Heenan Blaikie LLP
- Company type: Limited liability partnership
- Industry: Law firm
- Founded: 1973
- Defunct: 2014
- Headquarters: Montreal, Quebec, Canada
- Services: Legal advice
- Website: heenanblaikie.com

= Heenan Blaikie =

1973–2014 Canadian law firm

Heenan Blaikie LLP was a Canadian law firm. It practised in the areas of business, labour and employment, litigation, taxation, entertainment law and intellectual property law. The firm was founded in 1973 by Roy Heenan, Donald Johnston, and Peter Blaikie.

==Overview==
Based in Montreal, at one time the firm had over 500 lawyers at offices in Toronto, Ottawa, Calgary, Vancouver, Victoria, Quebec City, Sherbrooke, Trois-Rivières and Paris, with a representative office in Singapore and a satellite office in Los Angeles. As of February 2011, it was the sixth largest law firm in Canada. It became the largest law firm to close in Canadian history after its partners voted to dissolve the firm on 5 February 2014. The firm closed on 28 February 2014.

The firm was involved in Canada's longest lawsuit, related to the bankruptcy of a finance company named Castor Holdings. Widdrington Estate v. Wightman lasted more than 12 years, about 20 times as long as originally predicted. The firm closed shortly after its resolution.

== History ==
The firm was founded in 1973 by Roy Heenan, Donald Johnston, and Peter Blaikie as Johnston Heenan Blaikie. After Johnston left to become a Member of Parliament in 1978, the firm was renamed Heenan Blaikie.

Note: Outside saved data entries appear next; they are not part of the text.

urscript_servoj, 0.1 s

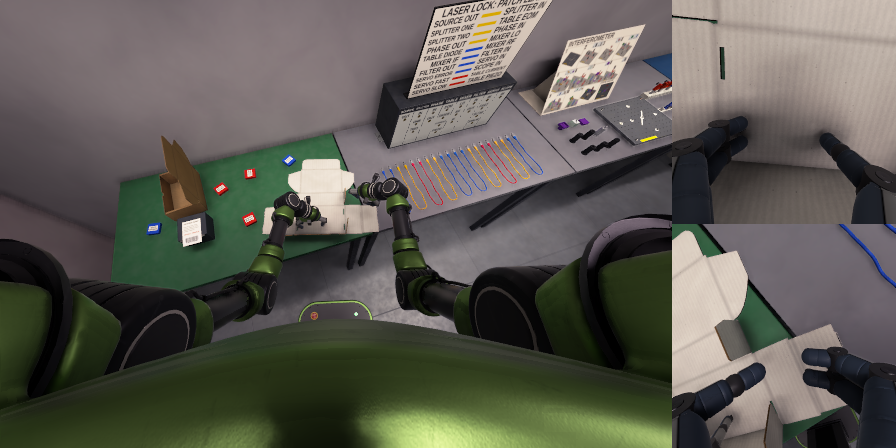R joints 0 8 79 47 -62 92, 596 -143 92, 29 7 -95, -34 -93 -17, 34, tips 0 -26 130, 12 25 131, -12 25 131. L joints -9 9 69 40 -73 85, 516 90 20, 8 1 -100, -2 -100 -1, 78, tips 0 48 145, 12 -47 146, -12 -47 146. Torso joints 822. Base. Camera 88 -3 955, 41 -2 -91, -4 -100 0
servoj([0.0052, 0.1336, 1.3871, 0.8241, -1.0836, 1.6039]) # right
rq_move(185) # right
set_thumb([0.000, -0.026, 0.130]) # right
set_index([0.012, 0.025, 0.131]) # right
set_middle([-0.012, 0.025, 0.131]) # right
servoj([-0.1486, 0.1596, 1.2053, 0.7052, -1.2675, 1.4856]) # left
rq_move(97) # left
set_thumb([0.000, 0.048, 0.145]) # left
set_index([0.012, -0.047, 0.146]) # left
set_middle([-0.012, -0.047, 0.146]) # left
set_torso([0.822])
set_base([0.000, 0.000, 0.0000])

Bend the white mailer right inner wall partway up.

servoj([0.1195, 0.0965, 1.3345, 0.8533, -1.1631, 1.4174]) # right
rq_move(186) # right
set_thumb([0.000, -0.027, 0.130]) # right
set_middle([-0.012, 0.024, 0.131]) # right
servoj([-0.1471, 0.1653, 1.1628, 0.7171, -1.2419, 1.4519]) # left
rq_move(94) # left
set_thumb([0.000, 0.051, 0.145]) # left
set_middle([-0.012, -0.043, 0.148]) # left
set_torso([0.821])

The firm was one of the first to expand across Canada in the 1970s, helping pioneer the concept of national law firms. It also established a reputation as the landing ground for former Prime Ministers: both Jean Chrétien and Pierre Trudeau joined the firm after their respective political careers ended.

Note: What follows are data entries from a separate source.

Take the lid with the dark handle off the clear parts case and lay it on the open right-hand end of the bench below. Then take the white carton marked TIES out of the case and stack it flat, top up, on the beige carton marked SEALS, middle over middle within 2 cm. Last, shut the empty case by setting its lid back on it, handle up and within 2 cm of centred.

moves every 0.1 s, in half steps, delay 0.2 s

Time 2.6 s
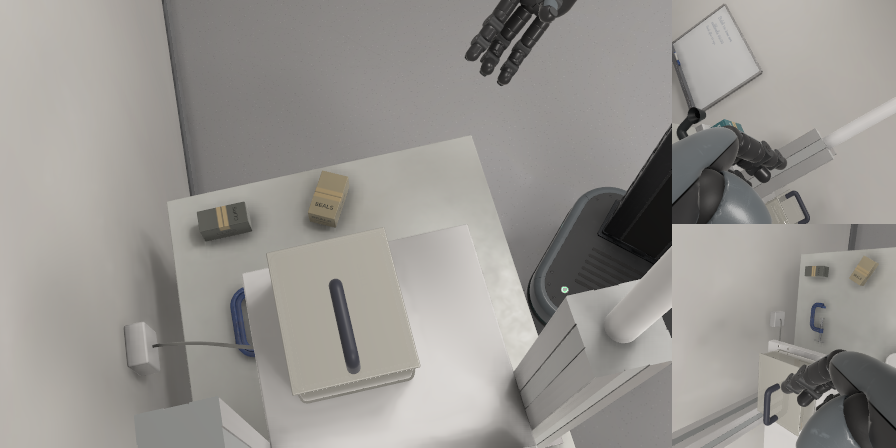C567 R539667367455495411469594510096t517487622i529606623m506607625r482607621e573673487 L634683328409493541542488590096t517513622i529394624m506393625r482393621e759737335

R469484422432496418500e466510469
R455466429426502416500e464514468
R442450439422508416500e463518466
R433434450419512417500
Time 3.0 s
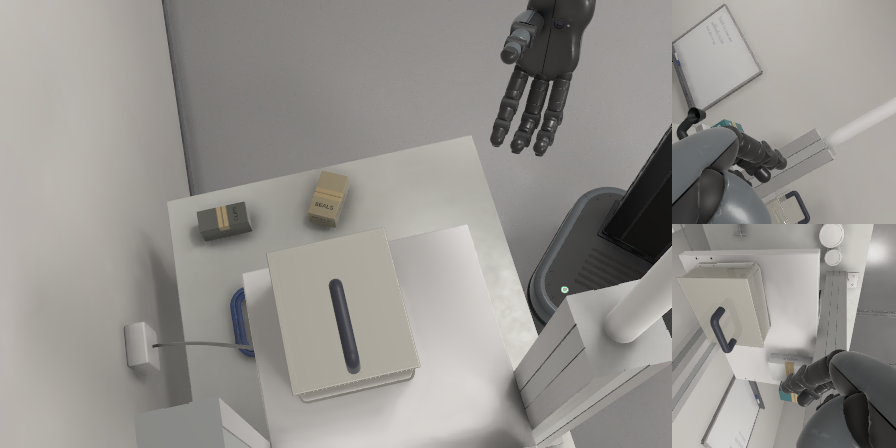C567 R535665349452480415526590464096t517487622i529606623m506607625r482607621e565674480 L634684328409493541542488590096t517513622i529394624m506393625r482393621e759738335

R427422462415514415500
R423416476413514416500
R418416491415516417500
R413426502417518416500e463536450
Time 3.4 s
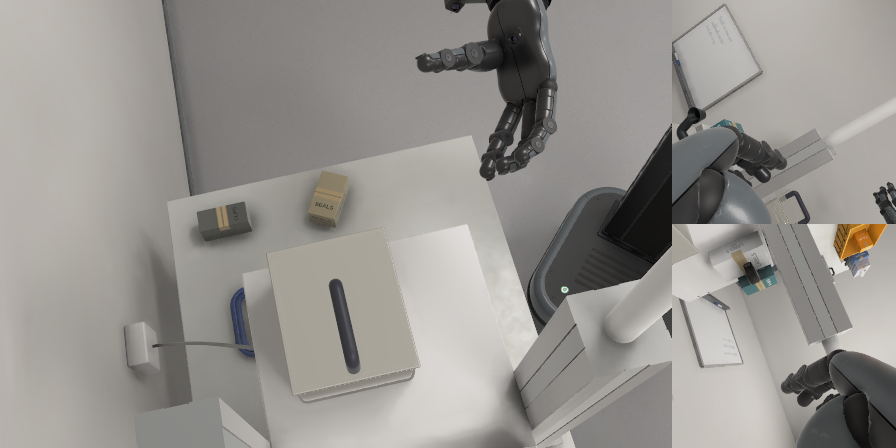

The firm had billings of $222 million and a profit of $75 million for 2013, its last full year of operation.

===Closure===
At one point the home of over 500 lawyers, the firm began to suffer financial trouble in 2013. Hurt by falling revenues from a drop-off in business from resource companies, the opening of a Paris office at a time the economy was struggling there, and the end of several major cases at the same time, the firm announced a drop in income per partner of 10 to 15 percent. The managing partners suggested two options, either a major downsizing of the firm, or a restructuring that could split up the Montreal and Toronto offices. One week later, the firm faced a rash of defections, with nearly 30 senior partners exiting for more profitable firms.

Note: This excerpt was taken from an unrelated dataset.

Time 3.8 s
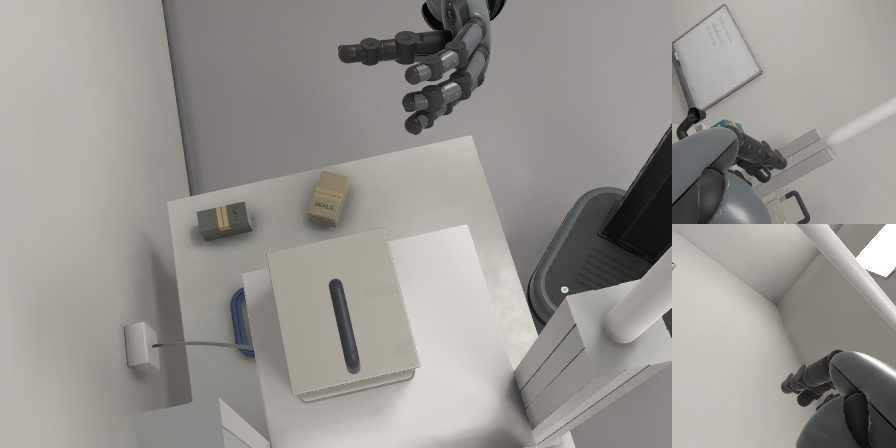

While the firm was still profitable, Heenan suggested the loss of trust as the problem as the firm was recently torn apart by "infighting and clashing visions". After Heenan retired as chairman in 2012, a successor was not chosen to keep the firm unified and tensions between the Montreal and Toronto offices grew.

The firm's partners voted on February 5, 2014, to start the orderly dissolution of the firm. It was the largest law firm dissolution in Canadian history, surpassing the previous record set by Goodman and Carr in 2007. On February 28, 2014, the firm closed, leaving a skeleton crew of support staff to wind down the firm's operations over the next few months.

== Work ==
At the international level, Heenan Blaikie was counsel to the Canadian Employers Council, an organisation that represents Canadian employers at the International Labour Organization (ILO). Heenan Blaikie was also the Canadian member of the National Workers' Compensation Defense Network (NWCDN), an organization of independent law firms in the United States and Canada with an established workers' compensation practice and experience in defending employers and insurance companies in workers' compensation and related actions.

In addition to its European and Asian presence, its Paris office served as a foray into the African market. However, the firm's activities in Africa garnered controversy, as its endeavours there included a working relationship with Ari Ben-Menashe, from whom the firm tried to distance itself. According to Jean-Francois Mercadier, "partners started to lose any kind of faith in the management of the firm", which resulted in the company's collapse.

==Past notable lawyers and alumni==
- Pierre Elliott Trudeau, 15th Prime Minister of Canada
- Jean Chrétien, 20th Prime Minister of Canada
- Michel Bastarache, Justice of the Supreme Court of Canada; counsel with Caza Saikaley LLP in Ottawa, Ontario
- Clement Gascon, Justice of the Supreme Court of Canada
- Donald J. Johnston, co-founder of the firm; Secretary-General of the Paris-based Organisation for Economic Co-operation and Development
- David Stratas, Justice of the Federal Court of Appeal
- Marcel Aubut, president of the Canadian Olympic Committee
- André Bureau, chair of the Canadian Radio-television and Telecommunications Commission; chair of Astral Media
- Pierre-Marc Johnson, 24th Premier of Quebec
- Erin O'Toole, Leader of the Official Opposition (Canada); leader of the Conservative Party of Canada.